On 6/3/25 20:28, Friedrich Weber wrote:
>>> They provided controller information via `sas3ircu` and `storcli`:
>>>
>>> sas3ircu:
>>>
>>>   Controller type                         : SAS3008
>>>   BIOS version                            : 8.37.00.00
>>>   Firmware version                        : 16.00.16.00
>>
>> Is this the latest available FW for this HBA ? (see below)
> 
> It seems 16.00.16.00 is even newer than the latest version available on
> the Broadcom website, which is a bit strange -- I only found [1] there
> which has an older 16.00.14.00 (3008_FW_PH16.00.14.00.rar).

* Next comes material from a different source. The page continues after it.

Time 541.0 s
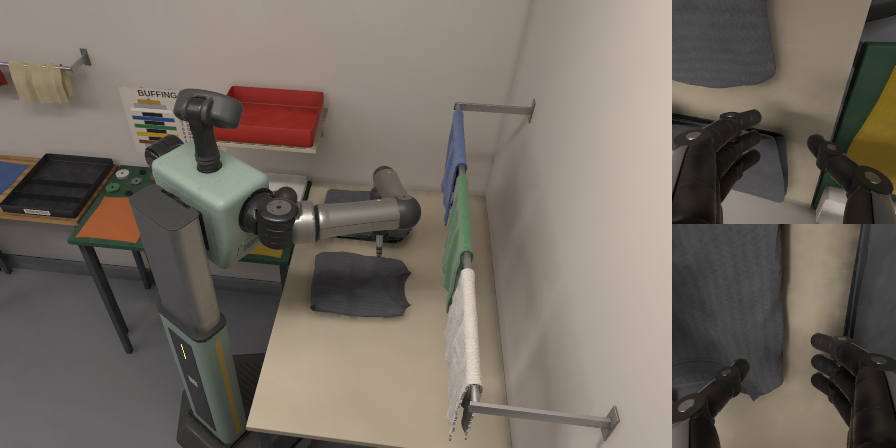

So this is an old/now EOL 9300 series HBA, right ? Or is this a 3008 controller
chip as part of the server motherboard (e.g. a supermicro HBA ?)
Looking at the Broadcom support page for legacy products, the latest FW version
seems to be 16.00.10.00.

>>> storcli:
>>>
>>> Firmware Package Build = 24.18.0-0021
>>> Firmware Version = 4.670.00-6500
>>> CPLD Version = 26515-00A
>>> Bios Version = 6.34.01.0_4.19.08.00_0x06160200
>>> HII Version = 03.23.06.00
>>> Ctrl-R Version = 5.18-0400
>>> Preboot CLI Version = 01.07-05:#%0000
>>> NVDATA Version = 3.1611.00-0005
>>> Boot Block Version = 3.07.00.00-0003
>>> Driver Name = megaraid_sas
>>> Driver Version = 07.727.03.00-rc1
>>
>> Unfortunately, I do not have any megaraid model so I cannot test/recreate. I
>> only have mpt3sas (9300, 9400 and 9500 series HBAs) and mpi3mr models (9600 HBA
>> series).
> 
> We just realized this is actually the firmware information for a
> different unrelated controller on the same host (a LSI MegaRAID SAS-3
> 3108 using the megaraid_sas driver). But the megaraid_sas one is not
> used in our tests, so please ignore the storcli output we provided.
> Sorry for the confusion.
> 
> The controller we're testing with is the SAS3008 I mentioned initially,
> with firmware version 16.00.16.00 as reported by sas3ircu above.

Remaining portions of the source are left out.